O cenário deve permanecer rígido até o final do ano, segundo avaliação de Camila Abdelmalack, economista-chefe da Veedha Investimentos.
“Nas atuais circunstâncias, o mercado já não acredita que exista possibilidade de uma taxa de juro ao nível de um dígito em 2024”, destaca.
A desaceleração, segundo o BC, teve como objetivo proteger o processo de desinflação que já se verifica no Brasil em meio a pressões inflacionárias, como o mercado de trabalho aquecido e incerto no exterior.
“Essa decisão é compatível com a estratégia de convergência da inflação em torno da meta no horizonte relevante, que inclui o ano de 2025”, escreveu o Copom em nota.
Para Rafaela Vitória, economista-chefe do Inter, a expectativa é que o corte de 0,25 ponto na taxa seja mantido nas próximas reuniões, encerrando a Selic em 9,25% este ano.
“Além disso, com expectativas de taxas de juros mais elevadas, já precificadas pelo mercado, poderemos observar uma desaceleração mais pronunciada da atividade, revertendo a melhora incipiente do mercado de crédito observada no primeiro trimestre”, afirmou em nota. .

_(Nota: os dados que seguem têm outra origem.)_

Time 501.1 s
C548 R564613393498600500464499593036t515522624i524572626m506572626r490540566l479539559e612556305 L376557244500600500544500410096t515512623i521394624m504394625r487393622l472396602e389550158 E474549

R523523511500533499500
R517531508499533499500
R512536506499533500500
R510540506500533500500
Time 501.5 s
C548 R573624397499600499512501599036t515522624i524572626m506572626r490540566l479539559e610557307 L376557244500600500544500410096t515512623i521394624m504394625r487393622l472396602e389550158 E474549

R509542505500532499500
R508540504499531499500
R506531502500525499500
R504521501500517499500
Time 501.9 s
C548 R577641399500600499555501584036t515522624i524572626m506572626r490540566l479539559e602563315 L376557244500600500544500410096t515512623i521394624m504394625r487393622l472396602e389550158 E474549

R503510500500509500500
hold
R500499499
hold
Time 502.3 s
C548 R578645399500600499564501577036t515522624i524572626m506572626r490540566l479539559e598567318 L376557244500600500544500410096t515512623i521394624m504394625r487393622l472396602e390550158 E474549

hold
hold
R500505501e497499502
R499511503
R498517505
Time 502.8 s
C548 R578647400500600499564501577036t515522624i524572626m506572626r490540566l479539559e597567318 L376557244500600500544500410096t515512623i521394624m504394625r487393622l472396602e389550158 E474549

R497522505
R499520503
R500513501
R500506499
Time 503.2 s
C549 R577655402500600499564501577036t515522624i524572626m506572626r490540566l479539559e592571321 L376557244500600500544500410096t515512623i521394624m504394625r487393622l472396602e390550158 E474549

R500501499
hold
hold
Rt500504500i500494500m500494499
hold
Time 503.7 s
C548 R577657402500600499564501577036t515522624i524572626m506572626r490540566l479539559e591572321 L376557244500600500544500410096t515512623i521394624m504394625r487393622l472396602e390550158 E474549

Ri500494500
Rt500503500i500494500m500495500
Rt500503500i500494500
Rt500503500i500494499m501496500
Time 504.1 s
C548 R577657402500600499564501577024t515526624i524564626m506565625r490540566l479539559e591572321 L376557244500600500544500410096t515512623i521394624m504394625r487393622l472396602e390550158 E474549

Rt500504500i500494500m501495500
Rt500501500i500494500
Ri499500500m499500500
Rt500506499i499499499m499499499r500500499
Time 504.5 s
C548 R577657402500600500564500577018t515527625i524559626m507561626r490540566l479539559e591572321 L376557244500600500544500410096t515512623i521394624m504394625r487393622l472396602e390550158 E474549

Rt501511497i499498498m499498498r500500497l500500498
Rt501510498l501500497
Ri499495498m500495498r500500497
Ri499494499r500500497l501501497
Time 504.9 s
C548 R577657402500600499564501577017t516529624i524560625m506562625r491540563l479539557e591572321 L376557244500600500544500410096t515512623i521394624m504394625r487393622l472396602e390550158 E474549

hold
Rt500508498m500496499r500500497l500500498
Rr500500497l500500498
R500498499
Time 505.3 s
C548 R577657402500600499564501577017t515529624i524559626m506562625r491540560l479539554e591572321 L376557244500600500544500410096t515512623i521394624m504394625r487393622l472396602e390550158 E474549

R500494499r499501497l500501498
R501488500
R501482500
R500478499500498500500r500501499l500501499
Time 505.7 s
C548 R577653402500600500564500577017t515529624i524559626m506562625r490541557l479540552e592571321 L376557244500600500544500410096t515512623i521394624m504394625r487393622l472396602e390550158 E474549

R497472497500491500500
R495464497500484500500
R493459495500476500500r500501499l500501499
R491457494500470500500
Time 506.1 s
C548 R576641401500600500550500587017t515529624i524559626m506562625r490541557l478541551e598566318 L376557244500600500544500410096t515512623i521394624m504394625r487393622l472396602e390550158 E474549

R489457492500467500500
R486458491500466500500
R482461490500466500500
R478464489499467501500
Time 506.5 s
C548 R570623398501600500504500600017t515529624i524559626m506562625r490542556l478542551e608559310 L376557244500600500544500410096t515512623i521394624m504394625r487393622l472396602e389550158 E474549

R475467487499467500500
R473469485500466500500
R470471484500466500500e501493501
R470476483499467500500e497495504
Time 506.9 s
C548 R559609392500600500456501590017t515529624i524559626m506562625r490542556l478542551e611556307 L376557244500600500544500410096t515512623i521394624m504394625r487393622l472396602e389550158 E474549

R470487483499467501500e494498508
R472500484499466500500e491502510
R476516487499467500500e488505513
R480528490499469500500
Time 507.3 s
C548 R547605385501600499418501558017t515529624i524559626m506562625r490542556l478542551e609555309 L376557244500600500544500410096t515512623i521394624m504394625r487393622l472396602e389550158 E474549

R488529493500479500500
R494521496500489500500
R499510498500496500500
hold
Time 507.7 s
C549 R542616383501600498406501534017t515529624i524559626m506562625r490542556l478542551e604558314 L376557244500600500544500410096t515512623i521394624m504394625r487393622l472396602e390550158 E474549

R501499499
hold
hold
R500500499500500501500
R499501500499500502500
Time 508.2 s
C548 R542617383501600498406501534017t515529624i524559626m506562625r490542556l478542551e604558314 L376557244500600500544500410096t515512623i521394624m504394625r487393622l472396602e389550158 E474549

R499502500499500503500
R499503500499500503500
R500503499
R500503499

Por um lado, há a percepção de que a medida deve ancorar expectativas e sinalizar a responsabilidade do Copom perante o mercado.
“Essa medida poderá fortalecer a confiança do mercado de que a inflação permanecerá sob controle”, avalia André Colares, CEO da Smart House Investments.
“Decisão incompatível”
Olhando para os sectores da economia, nem todos os partidos acolheram bem a notícia.
A Confederação Nacional da Indústria (CNI) foi uma das entidades brasileiras que não viu com bons olhos a desaceleração dos cortes nas taxas de juros.
“Essa decisão é incompatível com o atual cenário de inflação controlada e inviabiliza a continuidade do projeto de neoindustrialização do país com taxas de juros elevadas”, afirmou o presidente da CNI, Ricardo Alban, em nota.
“Reduzir o ritmo de corte da alíquota básica tira a oportunidade do Brasil de alcançar maior prosperidade econômica, aumento de emprego e renda.”
A Associação Brasileira da Indústria Têxtil e de Confecção (Abit) também se mostrou preocupada com o alto nível das taxas de juros da indústria nacional.
“Mesmo com a queda de 0,25 ponto percentual decidida nesta quarta, a Selic continua elevada, o que inibe o crescimento sustentado e sustentável do PIB e dos investimentos produtivos”, disse a associação em nota.
E num cenário de elevado endividamento do país, em que muitos conseguem recuperar o acesso ao crédito através de programas como o Desenrola Brasil, o Sebrae alerta para o aumento do custo dos empréstimos.
“Ainda é um valor muito alto. Entendemos que o Banco Central está preocupado com o cenário externo mais delicado e talvez com as contas públicas, mas não há motivos para voltar atrás”, disse o presidente do Sebrae, Décio Lima, em nota.